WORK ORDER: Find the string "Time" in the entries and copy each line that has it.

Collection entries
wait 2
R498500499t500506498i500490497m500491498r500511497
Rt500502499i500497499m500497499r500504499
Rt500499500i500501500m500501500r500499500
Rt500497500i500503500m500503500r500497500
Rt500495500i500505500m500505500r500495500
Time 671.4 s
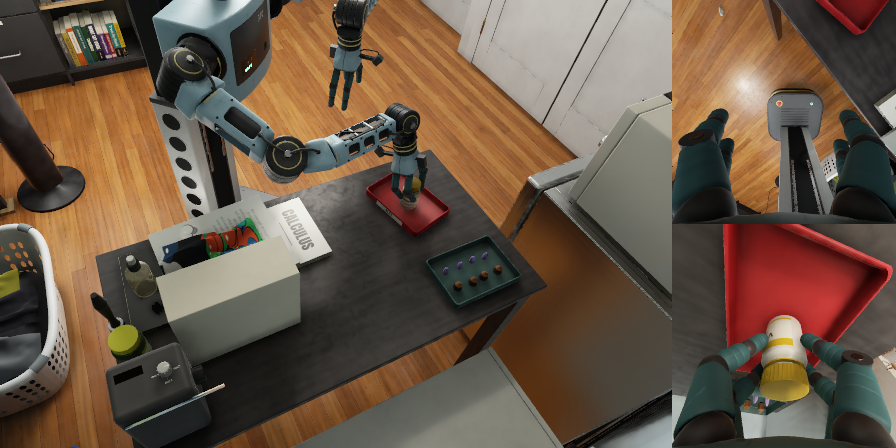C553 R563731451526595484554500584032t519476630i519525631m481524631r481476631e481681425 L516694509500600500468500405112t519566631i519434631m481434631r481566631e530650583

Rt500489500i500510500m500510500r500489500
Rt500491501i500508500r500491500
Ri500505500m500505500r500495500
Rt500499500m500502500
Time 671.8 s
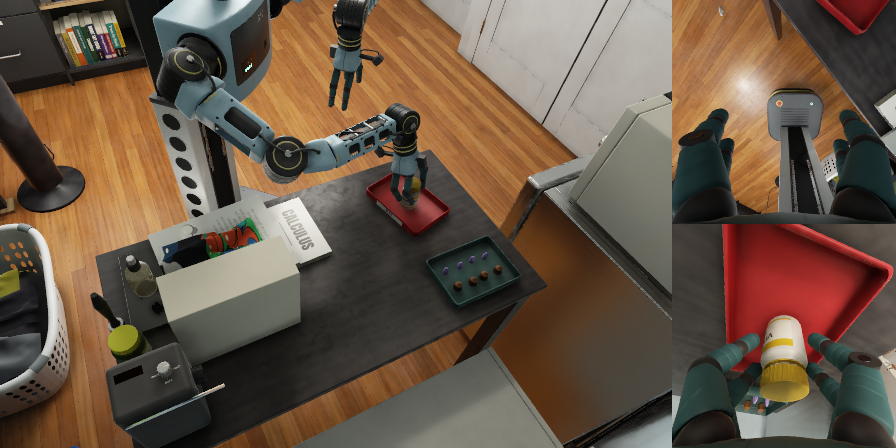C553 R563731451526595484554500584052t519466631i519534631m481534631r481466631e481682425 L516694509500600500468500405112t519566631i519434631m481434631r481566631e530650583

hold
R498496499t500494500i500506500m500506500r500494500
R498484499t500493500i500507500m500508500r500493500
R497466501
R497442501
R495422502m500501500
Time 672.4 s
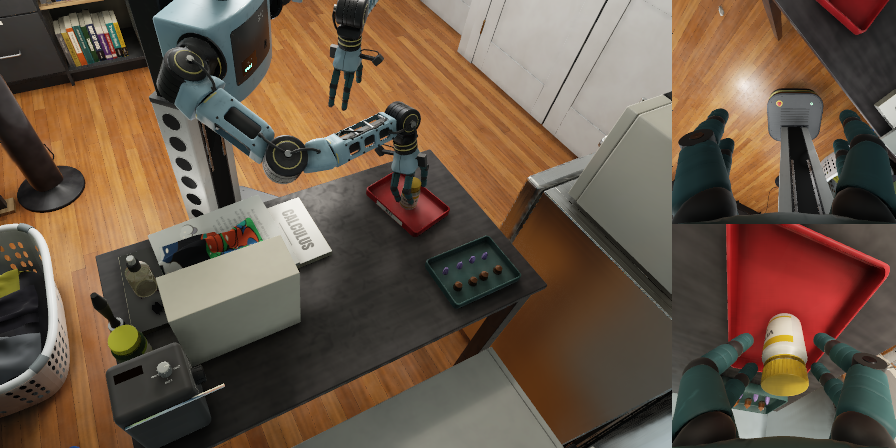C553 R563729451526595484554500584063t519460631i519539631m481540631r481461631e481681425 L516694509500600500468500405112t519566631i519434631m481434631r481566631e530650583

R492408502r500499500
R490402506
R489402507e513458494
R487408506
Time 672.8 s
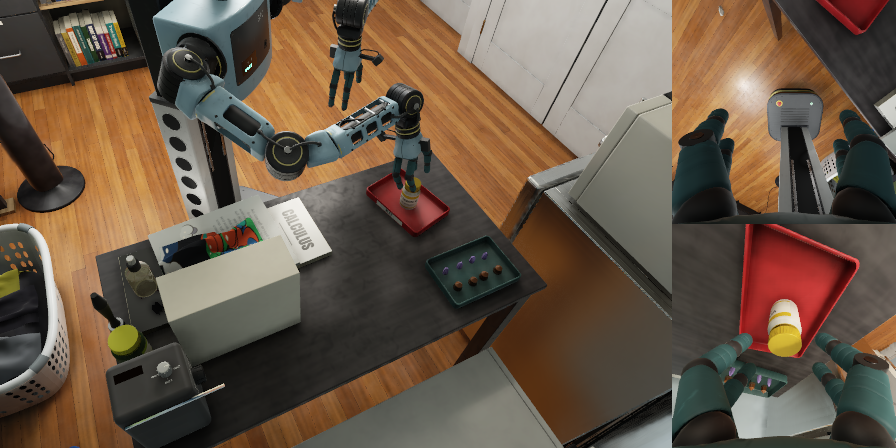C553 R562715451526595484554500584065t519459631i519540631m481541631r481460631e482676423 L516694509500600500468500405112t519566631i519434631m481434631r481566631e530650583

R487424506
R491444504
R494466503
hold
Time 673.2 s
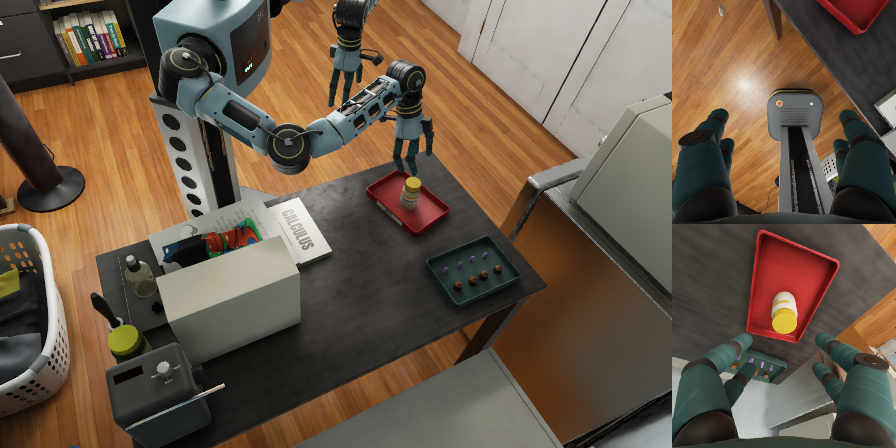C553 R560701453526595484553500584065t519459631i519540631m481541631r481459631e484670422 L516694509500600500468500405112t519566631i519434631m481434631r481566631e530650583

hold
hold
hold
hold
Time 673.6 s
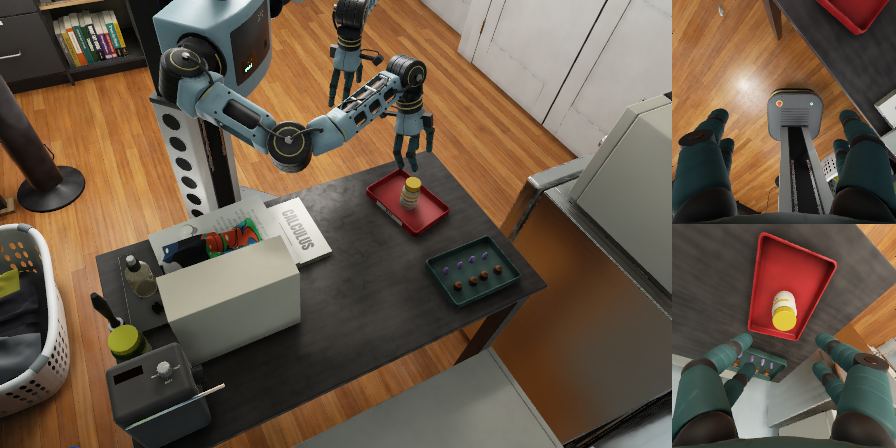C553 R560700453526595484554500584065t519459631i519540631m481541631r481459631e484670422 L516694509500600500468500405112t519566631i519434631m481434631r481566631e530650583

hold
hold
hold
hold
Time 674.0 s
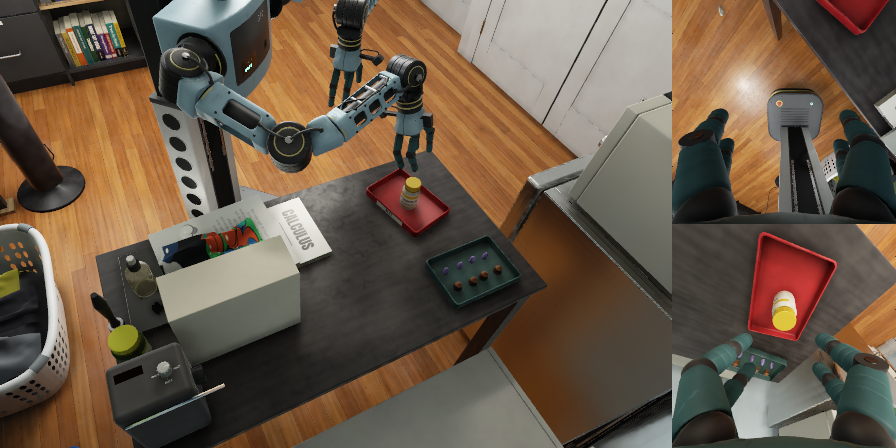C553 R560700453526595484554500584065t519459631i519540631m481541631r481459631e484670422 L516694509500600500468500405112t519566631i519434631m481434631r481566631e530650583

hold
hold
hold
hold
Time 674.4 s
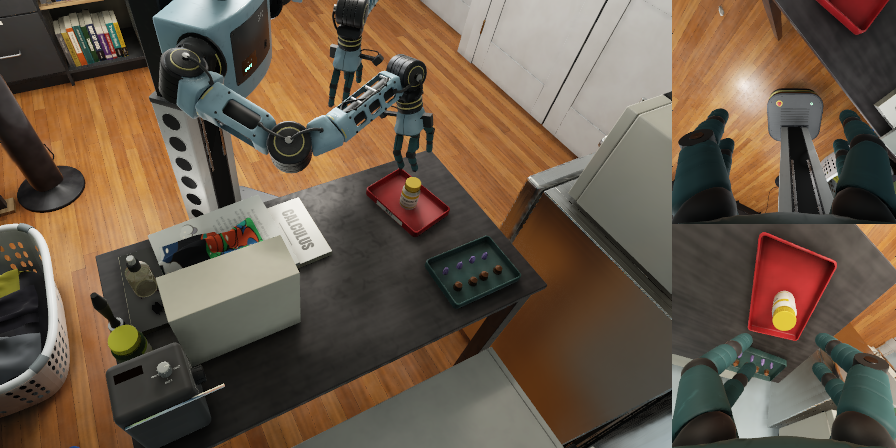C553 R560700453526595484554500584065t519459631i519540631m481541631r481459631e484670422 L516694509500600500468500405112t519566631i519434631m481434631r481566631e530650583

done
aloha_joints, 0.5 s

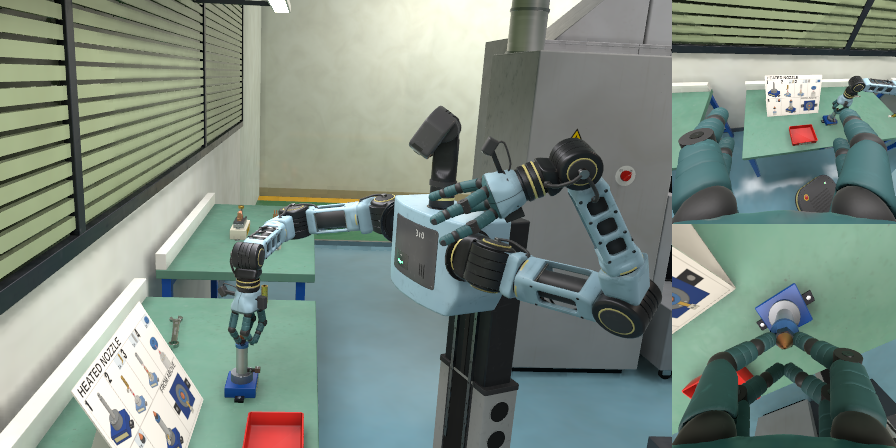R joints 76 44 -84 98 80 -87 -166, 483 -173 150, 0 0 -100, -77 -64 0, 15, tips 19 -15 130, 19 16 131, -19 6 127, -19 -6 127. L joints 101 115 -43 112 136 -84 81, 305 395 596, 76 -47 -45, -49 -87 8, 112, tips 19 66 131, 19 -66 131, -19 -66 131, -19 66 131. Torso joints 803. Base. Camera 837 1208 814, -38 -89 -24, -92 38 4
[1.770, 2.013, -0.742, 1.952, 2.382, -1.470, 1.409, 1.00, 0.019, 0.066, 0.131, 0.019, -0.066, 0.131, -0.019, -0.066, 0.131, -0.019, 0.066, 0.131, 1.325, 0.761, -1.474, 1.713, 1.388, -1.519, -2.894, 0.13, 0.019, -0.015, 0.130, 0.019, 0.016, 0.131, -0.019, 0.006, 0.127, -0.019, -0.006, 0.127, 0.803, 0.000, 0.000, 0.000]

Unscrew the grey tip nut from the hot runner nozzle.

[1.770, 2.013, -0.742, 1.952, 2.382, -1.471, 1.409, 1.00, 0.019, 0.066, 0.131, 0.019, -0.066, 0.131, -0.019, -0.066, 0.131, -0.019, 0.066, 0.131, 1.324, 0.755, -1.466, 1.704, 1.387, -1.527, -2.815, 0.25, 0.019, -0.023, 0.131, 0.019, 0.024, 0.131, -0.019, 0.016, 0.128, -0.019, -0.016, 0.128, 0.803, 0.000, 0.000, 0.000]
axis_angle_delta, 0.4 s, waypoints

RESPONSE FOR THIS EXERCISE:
Time 671.4 s
Time 671.8 s
Time 672.4 s
Time 672.8 s
Time 673.2 s
Time 673.6 s
Time 674.0 s
Time 674.4 s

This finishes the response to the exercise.